Kahvaltının çocuklarda ve ergenlerde hem fizikî büyüme ve gelişim, tıpkı vakitte mental gelişim açısından değer taşıdığını belirten Beslenme ve Diyet Uzmanı Dilem İrkin Koçan, “Kahvaltı ötürüsıyla okul muvaffakiyetini dahi etkiliyor. Bu niçinle çocuk ve gençlere kesinlikle kahvaltı alışkanlığının kazandırılması gerekiyor. Hatta mümkünse kahvaltının aile üyeleriyle birlikte yapılması ve hafta sonları da tüm aile bireylerinin katıldığı sabah kahvaltılarının organize edilmesi alışkanlığın kazandırılmasında fayda sağlıyor. Sağlıklı bir kahvaltının içeriğinde kesinlikle peynir, yumurta, süt üzere protein kaynaklarına yer vermek gerekiyor. Ayrıyeten, lif kaynağı olarak taze zerzevat, meyve, kaliteli yağ kaynağı olarak zeytin ve ceviz de tercih edilecek eserler içinde yer alıyor. Kahvaltı sevmeyen çocuklar için, tost, süt-müsli-meyve-kuruyemiş halinde alternatif öğünler de tahlil olabiliyor” formunda konuştu.

“İŞTAH ARTIYOR”

Enerji gereksiniminin fazla olduğu çocukluk periyodunda iştahın arttığını belirten Koçak, “Bu gereksinimi karşılamak için gün ortasında küçük orta öğünlerle takviye vermek fayda sağlıyor. Orta öğünlerde kuruyemiş, meyve, süt ya da konut üretimi küçük sağlıklı sandviçler üzere sağlıklı alternatiflerin tercih edilmesi hem tokluk hissi oluşturuyor, tıpkı vakitte sıhhatsiz besinlere olan eğilimi azaltıyor” dedi.

“ÜÇ ÖĞÜN YEMEK ALIŞKANLIĞINA İTİNA GÖSTERİLMELİ”

Çocukların, anne babanın beslenme alışkanlıklarını örnek aldığını söyleyen Koçak, “Bu niçinle konuttaki beslenme stili değer taşımaktadır. Meskende kesinlikle nizamlı olarak üç öğün yemek alışkanlığı bulunmasına itina gösterilmeli. Ailece masaya oturmak ve yemek saatlerinin planlanması da birinci adım olabilir. Ayrıyeten, fast food beslenme üslubundan kaçınmak, abur-cubur üzere sıhhatsiz besin alımının kısıtlanması da değer taşıyor.

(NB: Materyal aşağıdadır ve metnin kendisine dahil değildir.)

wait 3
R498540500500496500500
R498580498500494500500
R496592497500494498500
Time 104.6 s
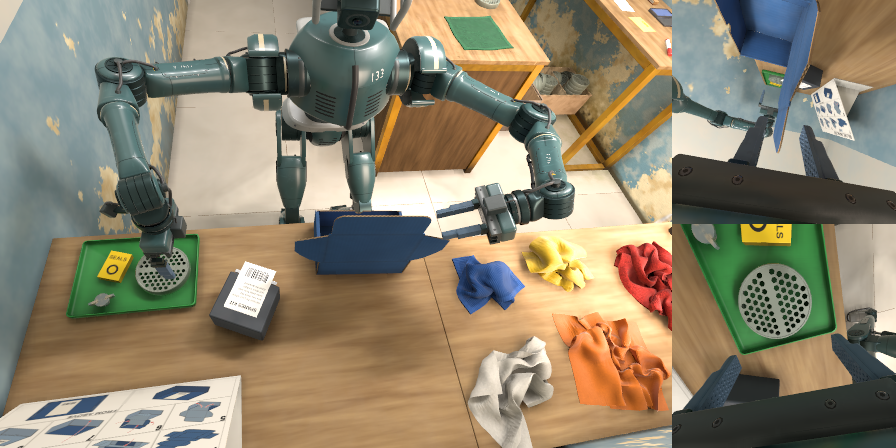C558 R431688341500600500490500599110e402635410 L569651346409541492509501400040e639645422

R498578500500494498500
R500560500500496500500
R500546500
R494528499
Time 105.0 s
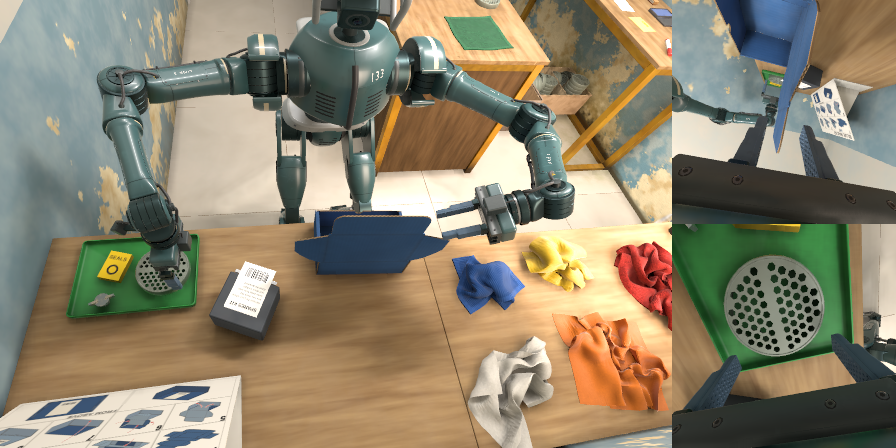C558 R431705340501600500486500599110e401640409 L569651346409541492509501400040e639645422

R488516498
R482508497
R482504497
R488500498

Çocuklar sağlıklı besin tüketimine örnek olunarak özendirilmeli” tabirlerini kullandı.

“ÖĞÜNLERDE KESİNLİKLE ET VE BALIĞA YER VERİLMELİ”

Düzenli spor yapan çocuklarda güç açığı arttığı için beslenme sisteminde kesinlikle bu muhtaçlığın göz önünde bulundurulması gerektiğini de söyleyen Koçak, “Antrenman öncesi ve daha sonrası öğünler bu doğrultuda planlanmalı. Yapılan sporun cinsine nazaran bilhassa protein alımına dikkat edilerek, öğünlerde kesinlikle et ve balığa yer verilmesi ve sağlıklı kemik gelişimi için süt ve süt mamüllerinin orta ve ana öğünlerde bulundurulması da teklifler içinde yer alıyor. Kâfi besin tüketimi olmayan ya da yemek seçen çocuklarda tabip denetiminde olmak kaydıyla vitamin ya da mineral dayanağına başvurulabiliyor” halinde konuştu.

OKULDA TÜKETİLEN YEMEKLERE DİKKAT

Okulda tüketilen yemeklerin çocuğun kilo denetiminde değer taşıdığına vurgu yapan Koçak, “Doygunluk sağlamak ve güç açığını gidermek için oluşturulan okul menülerinde eğitimcilere bakılırsav düşüyor. Menülerin tüm besin ögelerini kâfi ve istikrarlı bir biçimde içermesi, tek tip pilav-makarna-mantı-pizza üzere karbonhidrat tarafından varlıklı olmamasına itina göstermek gerekiyor. Ayrıyeten kesinlikle yaş gurubuna yönelik muhtaçlık ve ihtiyaçlar göz önünde bulundurularak menülerin bir diyetisyen işbirliği ile planlanması gerekiyor” dedi.

“SINAV PERİYOTLARINDA DAHA FAZLA DİKKAT EDİLMELİ”

Sınav periyotlarında beslenme alışkanlıklarının daha da kıymet kazandığını tabir eden Koçak, “bu vakitte kesinlikle kahvaltı yapılmalı, öğün atlanılmamalı, orta öğünlerde çabuk güç vermesi için kuru meyveler, kuruyemişler tercih edilmeli” diyerek kelamlarını tamamladı.